FIVE . . . The Monks
     
    C ooperstown is a seasonal village. In summer, it is full of visitors to the Hall of Fame, the Fenimore Museum, the Glim-merglass Opera festival, and the other attractions of the scenic Leatherstocking region. In winter, the town empties out; the baseball memorabilia stores along Main Street close down and the bed-and-breakfast owners head to Florida. The town’s lone stoplight continues to signal, but there aren’t enough cars around to bestow it a sense of authority.
    Even in good weather there is no such thing as drop-in traffic. “If you get to Cooperstown by mistake, that means you’ve been lost for at least forty-five minutes,” Ted Spencer told me. But in December 2007, the village experienced an epic snowfall, and I got caught in it. For several days I was practically the only guest at the Cooper Inn. The only visitors to the Hall I encountered were a Japanese couple and three boisterous college boys.

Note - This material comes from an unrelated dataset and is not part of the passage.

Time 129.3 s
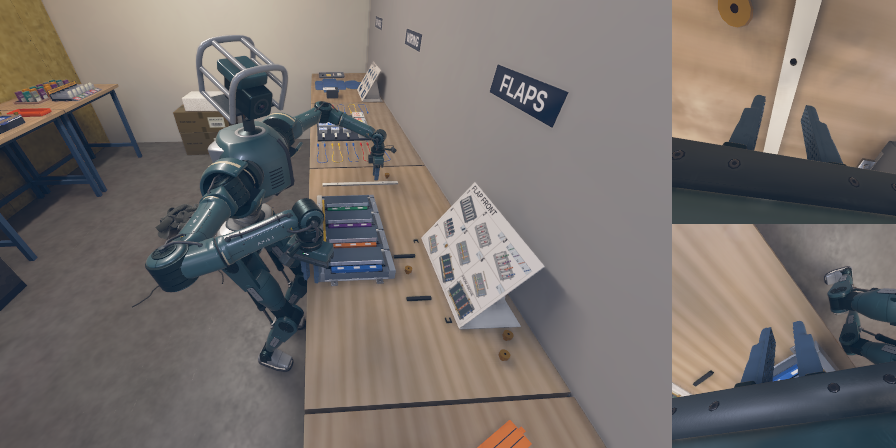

    The arctic weather and near isolation made the Hall of Fame a cozy place, and when I first arrived the staff welcomed me into its hot stove league. They struck me as an order of baseball monks, a brotherhood of arcane scholars and pure-hearted lovers of the game. They weren’t naïve. They were aware that many of the players enshrined in the great hall of plaques were not embodiments of the Character Clause and that baseball had a checkered past. The Mitchell Report on the use of performance-enhancing drugs was due that week, and they were bracing for that, too.

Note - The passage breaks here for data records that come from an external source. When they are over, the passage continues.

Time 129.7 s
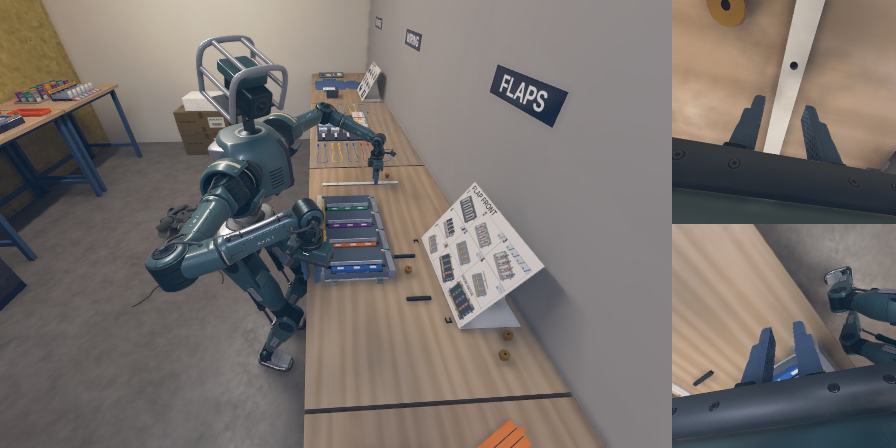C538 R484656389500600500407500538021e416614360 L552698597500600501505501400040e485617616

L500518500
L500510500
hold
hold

    But they didn’t confuse historical failings or contemporary controversies with the essence of the game. They talked baseball all day long, but the conversation was mostly swapping historical anecdotes, testing one another with obscure trivia questions, or fondly contemplating the sacred relics of the game on display in the museum or secured in its underground vaults.

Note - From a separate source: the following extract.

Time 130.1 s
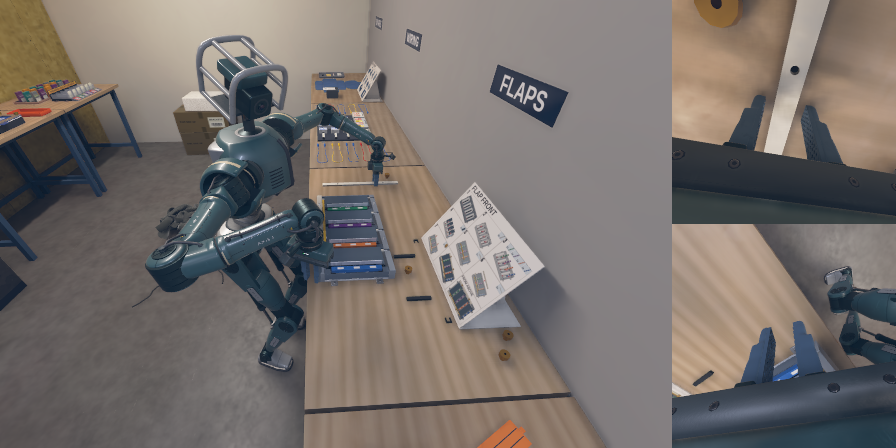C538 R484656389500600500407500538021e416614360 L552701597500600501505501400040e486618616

    One of the first monks I met was Gabriel Schechter. On the day we met, he was supposed to have been on his way to Hollywood to appear on Jeopardy, but just as he had been about to leave the house, word came that host Alex Trebek had suffered a heart attack, and his trip was postponed. * Schechter seemed disappointed but sanguine. Born in New Jersey, he taught English at the University of Montana before drifting down to Las Vegas in 1980, where he worked in casinos and wrote freelance stories. Five times he was a dealer in the World Series of Poker. He knows that there are always winners and losers.
    In 2002, Schechter came east to Cooperstown to research a book. A few months later he was offered a job, and he’s been there ever since. Among his tasks is fielding questions from fans around the world. The Hall gets an estimated sixty thousand each year, and the monks spend a significant part of their day trying to answer the questions of baseball fans who range from the idly curious to the obsessed. Nothing is too obscure to be researched seriously.